VAST quickly developed to match the spec of G-Research’s prior SMB implementation, but then committed to the long haul of debugging early IO and permissions issues in a multi-user, containerised environment, as well as maintaining this driver across future kernel upgrades.
Outcomes
Through our close collaboration with VAST – a truly valuable partnership – we have found that silver bullet; a platform that supports our efforts now, which will help to accelerate our roadmap for the future too.
Our key outcomes to date:
- We selected VAST Universal Storage as it provided the high throughput performance for multiple protocols, along with capacity and concurrency scalability with ease of operational management.
- G-Research has large-scale machine learning jobs running continuously from users across many teams. VAST support a truly non-disruptive upgrade: meaning we can capitalise on their development agility and proactively upgrade, whilst avoiding disruption.

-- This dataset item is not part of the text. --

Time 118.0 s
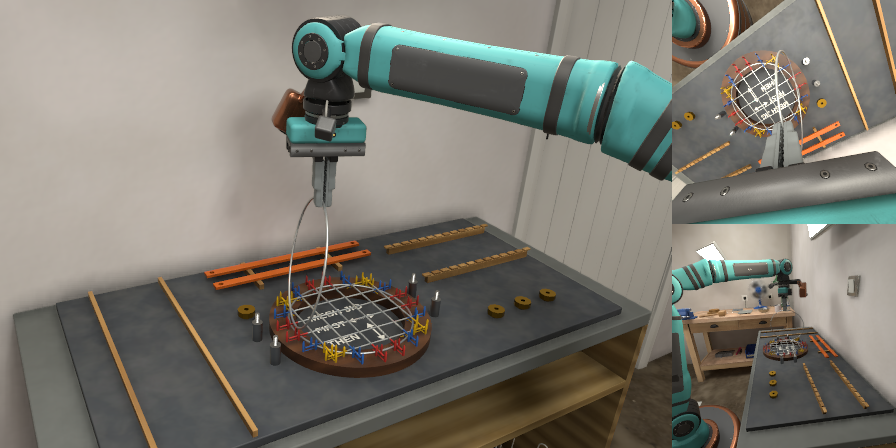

- VAST recognise that G-Research can stretch its systems to its limits, will invest the time to isolate issues, re-test improvements and feedback in detail to support and direct their development effort.
- G-Research trusts that VAST have architected a scalable and operable system, and have the engineers needed to advance it based on our observed usage and feedback.
Lessons Learnt
1. Pace yourself
It was important to select a strategic storage platform that could enable our architecture transformation ambitions at enterprise scale and support us into the future. This was a long-term play. We carefully evaluated many solutions, exploring features, performance, and operational ease of use.
2. Think partnership rather than vendor
We worked closely with vendors to understand not just how their product worked but also their vision for where they wanted to take it. We had our own technical requirements and constraints that complicated product selection. Once we down-selected from the long list of technologies based on capability to meet our needs and future vision, we started building closer relationships. This is where we put a lot of effort into providing constructive feedback on what product features would make their products more adoptable to us.
Summing up
Sustainable businesses are built on sustainable technology strategies and these inevitably require strategic partnerships that go beyond mere vendor relations.
We are proud to have developed some strong relationships in industry and even for technologies we have not adopted yet, the work to find the right ones for our other use cases continues. Finding ways to create strategic alignment is rarely easy. Every business is different and has different strengths and peculiarities. The trick is to embrace the fact of both and build relationships that work together to enable customer use of technologies, products, or services, to help inform development of those by vendors.